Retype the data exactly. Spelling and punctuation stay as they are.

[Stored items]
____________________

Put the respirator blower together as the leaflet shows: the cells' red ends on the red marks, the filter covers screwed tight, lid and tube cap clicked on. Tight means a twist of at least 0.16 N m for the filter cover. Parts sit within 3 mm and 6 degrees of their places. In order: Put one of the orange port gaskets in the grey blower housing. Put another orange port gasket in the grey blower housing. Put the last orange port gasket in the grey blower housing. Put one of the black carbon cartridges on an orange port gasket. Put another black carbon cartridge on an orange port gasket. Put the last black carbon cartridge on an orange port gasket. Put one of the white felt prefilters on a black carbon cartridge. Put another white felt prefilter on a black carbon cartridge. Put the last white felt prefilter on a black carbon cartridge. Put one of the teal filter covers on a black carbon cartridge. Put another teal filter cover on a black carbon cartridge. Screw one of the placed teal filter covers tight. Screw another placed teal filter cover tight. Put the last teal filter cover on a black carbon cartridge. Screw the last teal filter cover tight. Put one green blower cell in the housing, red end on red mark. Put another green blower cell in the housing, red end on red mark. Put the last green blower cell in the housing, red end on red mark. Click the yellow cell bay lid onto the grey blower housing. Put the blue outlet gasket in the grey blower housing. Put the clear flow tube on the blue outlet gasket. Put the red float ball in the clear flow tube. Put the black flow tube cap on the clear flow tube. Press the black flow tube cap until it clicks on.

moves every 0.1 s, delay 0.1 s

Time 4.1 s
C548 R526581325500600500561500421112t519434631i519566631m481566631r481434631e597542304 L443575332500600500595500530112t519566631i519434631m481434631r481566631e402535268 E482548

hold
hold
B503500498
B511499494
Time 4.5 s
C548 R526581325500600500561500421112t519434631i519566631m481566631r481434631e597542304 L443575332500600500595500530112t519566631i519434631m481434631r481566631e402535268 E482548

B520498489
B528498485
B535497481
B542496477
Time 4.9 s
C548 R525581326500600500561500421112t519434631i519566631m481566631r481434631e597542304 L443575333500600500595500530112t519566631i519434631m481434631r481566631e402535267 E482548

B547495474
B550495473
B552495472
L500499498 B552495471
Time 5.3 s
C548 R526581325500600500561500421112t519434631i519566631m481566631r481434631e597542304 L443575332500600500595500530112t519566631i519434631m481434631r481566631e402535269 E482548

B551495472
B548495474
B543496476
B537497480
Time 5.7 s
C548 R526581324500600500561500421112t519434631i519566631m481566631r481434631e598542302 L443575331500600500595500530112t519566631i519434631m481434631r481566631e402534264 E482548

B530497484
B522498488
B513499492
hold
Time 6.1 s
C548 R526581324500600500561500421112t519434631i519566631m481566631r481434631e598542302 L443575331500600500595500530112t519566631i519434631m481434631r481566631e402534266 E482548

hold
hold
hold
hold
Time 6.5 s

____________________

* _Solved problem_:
Put the respirator blower together as the leaflet shows: the cells' red ends on the red marks, the filter covers screwed tight, lid and tube cap clicked on. Tight means a twist of at least 0.16 N m for the filter cover. Parts sit within 3 mm and 6 degrees of their places. In order: Put one of the orange port gaskets in the grey blower housing. Put another orange port gasket in the grey blower housing. Put the last orange port gasket in the grey blower housing. Put one of the black carbon cartridges on an orange port gasket. Put another black carbon cartridge on an orange port gasket. Put the last black carbon cartridge on an orange port gasket. Put one of the white felt prefilters on a black carbon cartridge. Put another white felt prefilter on a black carbon cartridge. Put the last white felt prefilter on a black carbon cartridge. Put one of the teal filter covers on a black carbon cartridge. Put another teal filter cover on a black carbon cartridge. Screw one of the placed teal filter covers tight. Screw another placed teal filter cover tight. Put the last teal filter cover on a black carbon cartridge. Screw the last teal filter cover tight. Put one green blower cell in the housing, red end on red mark. Put another green blower cell in the housing, red end on red mark. Put the last green blower cell in the housing, red end on red mark. Click the yellow cell bay lid onto the grey blower housing. Put the blue outlet gasket in the grey blower housing. Put the clear flow tube on the blue outlet gasket. Put the red float ball in the clear flow tube. Put the black flow tube cap on the clear flow tube. Press the black flow tube cap until it clicks on.

moves every 0.1 s, delay 0.1 s

Time 4.1 s
C548 R526581325500600500561500421112t519434631i519566631m481566631r481434631e597542304 L443575332500600500595500530112t519566631i519434631m481434631r481566631e402535268 E482548

hold
hold
B503500498
B511499494
Time 4.5 s
C548 R526581325500600500561500421112t519434631i519566631m481566631r481434631e597542304 L443575332500600500595500530112t519566631i519434631m481434631r481566631e402535268 E482548

B520498489
B528498485
B535497481
B542496477
Time 4.9 s
C548 R525581326500600500561500421112t519434631i519566631m481566631r481434631e597542304 L443575333500600500595500530112t519566631i519434631m481434631r481566631e402535267 E482548

B547495474
B550495473
B552495472
L500499498 B552495471
Time 5.3 s
C548 R526581325500600500561500421112t519434631i519566631m481566631r481434631e597542304 L443575332500600500595500530112t519566631i519434631m481434631r481566631e402535269 E482548

B551495472
B548495474
B543496476
B537497480
Time 5.7 s
C548 R526581324500600500561500421112t519434631i519566631m481566631r481434631e598542302 L443575331500600500595500530112t519566631i519434631m481434631r481566631e402534264 E482548

B530497484
B522498488
B513499492
hold
Time 6.1 s
C548 R526581324500600500561500421112t519434631i519566631m481566631r481434631e598542302 L443575331500600500595500530112t519566631i519434631m481434631r481566631e402534266 E482548

hold
hold
hold
hold
Time 6.5 s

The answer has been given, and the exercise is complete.